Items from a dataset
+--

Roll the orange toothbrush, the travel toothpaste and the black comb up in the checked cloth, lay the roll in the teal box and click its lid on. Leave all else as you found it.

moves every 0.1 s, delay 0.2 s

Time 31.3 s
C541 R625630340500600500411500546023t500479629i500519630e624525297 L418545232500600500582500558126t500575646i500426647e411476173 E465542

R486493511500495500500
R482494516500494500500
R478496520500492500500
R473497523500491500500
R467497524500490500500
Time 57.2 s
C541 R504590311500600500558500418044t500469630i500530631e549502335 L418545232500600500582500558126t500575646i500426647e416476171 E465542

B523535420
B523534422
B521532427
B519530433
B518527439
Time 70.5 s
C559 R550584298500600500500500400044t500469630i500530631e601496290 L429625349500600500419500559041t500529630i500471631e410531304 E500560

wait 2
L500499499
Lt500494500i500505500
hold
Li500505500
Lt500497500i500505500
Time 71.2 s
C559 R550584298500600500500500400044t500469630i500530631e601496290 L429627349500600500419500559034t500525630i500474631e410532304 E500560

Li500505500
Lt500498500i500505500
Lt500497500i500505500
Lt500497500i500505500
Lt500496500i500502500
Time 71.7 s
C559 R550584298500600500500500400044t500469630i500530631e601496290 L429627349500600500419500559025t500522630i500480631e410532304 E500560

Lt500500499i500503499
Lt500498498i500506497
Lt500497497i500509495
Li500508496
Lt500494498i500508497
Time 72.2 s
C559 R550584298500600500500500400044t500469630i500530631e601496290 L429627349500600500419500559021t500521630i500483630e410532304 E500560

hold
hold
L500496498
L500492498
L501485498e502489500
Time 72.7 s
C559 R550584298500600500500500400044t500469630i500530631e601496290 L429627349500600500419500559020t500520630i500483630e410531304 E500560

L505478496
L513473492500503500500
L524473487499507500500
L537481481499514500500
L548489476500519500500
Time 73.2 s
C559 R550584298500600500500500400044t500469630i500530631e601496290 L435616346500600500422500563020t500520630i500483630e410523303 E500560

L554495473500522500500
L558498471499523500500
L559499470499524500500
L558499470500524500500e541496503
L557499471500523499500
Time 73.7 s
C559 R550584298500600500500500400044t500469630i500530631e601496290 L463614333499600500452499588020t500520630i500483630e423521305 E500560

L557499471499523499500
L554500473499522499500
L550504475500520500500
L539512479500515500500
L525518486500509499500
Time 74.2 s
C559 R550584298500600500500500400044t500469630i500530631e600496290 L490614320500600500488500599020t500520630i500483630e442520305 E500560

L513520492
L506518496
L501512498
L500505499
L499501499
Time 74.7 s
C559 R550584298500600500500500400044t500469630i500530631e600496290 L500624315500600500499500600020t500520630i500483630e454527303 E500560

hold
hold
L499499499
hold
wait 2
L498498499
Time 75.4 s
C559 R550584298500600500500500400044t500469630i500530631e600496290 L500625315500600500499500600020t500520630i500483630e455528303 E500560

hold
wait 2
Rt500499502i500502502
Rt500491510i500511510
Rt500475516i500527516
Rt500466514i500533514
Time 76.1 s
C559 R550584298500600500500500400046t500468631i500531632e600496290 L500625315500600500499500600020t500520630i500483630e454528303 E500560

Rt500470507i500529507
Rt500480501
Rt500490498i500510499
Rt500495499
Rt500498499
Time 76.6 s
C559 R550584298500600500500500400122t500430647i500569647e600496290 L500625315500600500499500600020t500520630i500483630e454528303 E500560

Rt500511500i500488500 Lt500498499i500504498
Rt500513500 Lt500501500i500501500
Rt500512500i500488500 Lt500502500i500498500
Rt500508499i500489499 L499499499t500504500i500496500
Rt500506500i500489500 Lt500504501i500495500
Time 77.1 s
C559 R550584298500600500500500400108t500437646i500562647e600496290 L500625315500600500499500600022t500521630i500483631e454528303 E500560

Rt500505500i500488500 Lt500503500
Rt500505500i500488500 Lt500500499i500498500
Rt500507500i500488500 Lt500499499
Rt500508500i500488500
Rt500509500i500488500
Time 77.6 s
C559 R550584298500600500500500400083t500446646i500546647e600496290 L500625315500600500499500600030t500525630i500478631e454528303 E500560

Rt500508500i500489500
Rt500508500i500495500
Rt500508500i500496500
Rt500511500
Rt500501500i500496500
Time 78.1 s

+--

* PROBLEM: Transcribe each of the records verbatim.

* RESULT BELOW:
Roll the orange toothbrush, the travel toothpaste and the black comb up in the checked cloth, lay the roll in the teal box and click its lid on. Leave all else as you found it.

moves every 0.1 s, delay 0.2 s

Time 31.3 s
C541 R625630340500600500411500546023t500479629i500519630e624525297 L418545232500600500582500558126t500575646i500426647e411476173 E465542

R486493511500495500500
R482494516500494500500
R478496520500492500500
R473497523500491500500
R467497524500490500500
Time 57.2 s
C541 R504590311500600500558500418044t500469630i500530631e549502335 L418545232500600500582500558126t500575646i500426647e416476171 E465542

B523535420
B523534422
B521532427
B519530433
B518527439
Time 70.5 s
C559 R550584298500600500500500400044t500469630i500530631e601496290 L429625349500600500419500559041t500529630i500471631e410531304 E500560

wait 2
L500499499
Lt500494500i500505500
hold
Li500505500
Lt500497500i500505500
Time 71.2 s
C559 R550584298500600500500500400044t500469630i500530631e601496290 L429627349500600500419500559034t500525630i500474631e410532304 E500560

Li500505500
Lt500498500i500505500
Lt500497500i500505500
Lt500497500i500505500
Lt500496500i500502500
Time 71.7 s
C559 R550584298500600500500500400044t500469630i500530631e601496290 L429627349500600500419500559025t500522630i500480631e410532304 E500560

Lt500500499i500503499
Lt500498498i500506497
Lt500497497i500509495
Li500508496
Lt500494498i500508497
Time 72.2 s
C559 R550584298500600500500500400044t500469630i500530631e601496290 L429627349500600500419500559021t500521630i500483630e410532304 E500560

hold
hold
L500496498
L500492498
L501485498e502489500
Time 72.7 s
C559 R550584298500600500500500400044t500469630i500530631e601496290 L429627349500600500419500559020t500520630i500483630e410531304 E500560

L505478496
L513473492500503500500
L524473487499507500500
L537481481499514500500
L548489476500519500500
Time 73.2 s
C559 R550584298500600500500500400044t500469630i500530631e601496290 L435616346500600500422500563020t500520630i500483630e410523303 E500560

L554495473500522500500
L558498471499523500500
L559499470499524500500
L558499470500524500500e541496503
L557499471500523499500
Time 73.7 s
C559 R550584298500600500500500400044t500469630i500530631e601496290 L463614333499600500452499588020t500520630i500483630e423521305 E500560

L557499471499523499500
L554500473499522499500
L550504475500520500500
L539512479500515500500
L525518486500509499500
Time 74.2 s
C559 R550584298500600500500500400044t500469630i500530631e600496290 L490614320500600500488500599020t500520630i500483630e442520305 E500560

L513520492
L506518496
L501512498
L500505499
L499501499
Time 74.7 s
C559 R550584298500600500500500400044t500469630i500530631e600496290 L500624315500600500499500600020t500520630i500483630e454527303 E500560

hold
hold
L499499499
hold
wait 2
L498498499
Time 75.4 s
C559 R550584298500600500500500400044t500469630i500530631e600496290 L500625315500600500499500600020t500520630i500483630e455528303 E500560

hold
wait 2
Rt500499502i500502502
Rt500491510i500511510
Rt500475516i500527516
Rt500466514i500533514
Time 76.1 s
C559 R550584298500600500500500400046t500468631i500531632e600496290 L500625315500600500499500600020t500520630i500483630e454528303 E500560

Rt500470507i500529507
Rt500480501
Rt500490498i500510499
Rt500495499
Rt500498499
Time 76.6 s
C559 R550584298500600500500500400122t500430647i500569647e600496290 L500625315500600500499500600020t500520630i500483630e454528303 E500560

Rt500511500i500488500 Lt500498499i500504498
Rt500513500 Lt500501500i500501500
Rt500512500i500488500 Lt500502500i500498500
Rt500508499i500489499 L499499499t500504500i500496500
Rt500506500i500489500 Lt500504501i500495500
Time 77.1 s
C559 R550584298500600500500500400108t500437646i500562647e600496290 L500625315500600500499500600022t500521630i500483631e454528303 E500560

Rt500505500i500488500 Lt500503500
Rt500505500i500488500 Lt500500499i500498500
Rt500507500i500488500 Lt500499499
Rt500508500i500488500
Rt500509500i500488500
Time 77.6 s
C559 R550584298500600500500500400083t500446646i500546647e600496290 L500625315500600500499500600030t500525630i500478631e454528303 E500560

Rt500508500i500489500
Rt500508500i500495500
Rt500508500i500496500
Rt500511500
Rt500501500i500496500
Time 78.1 s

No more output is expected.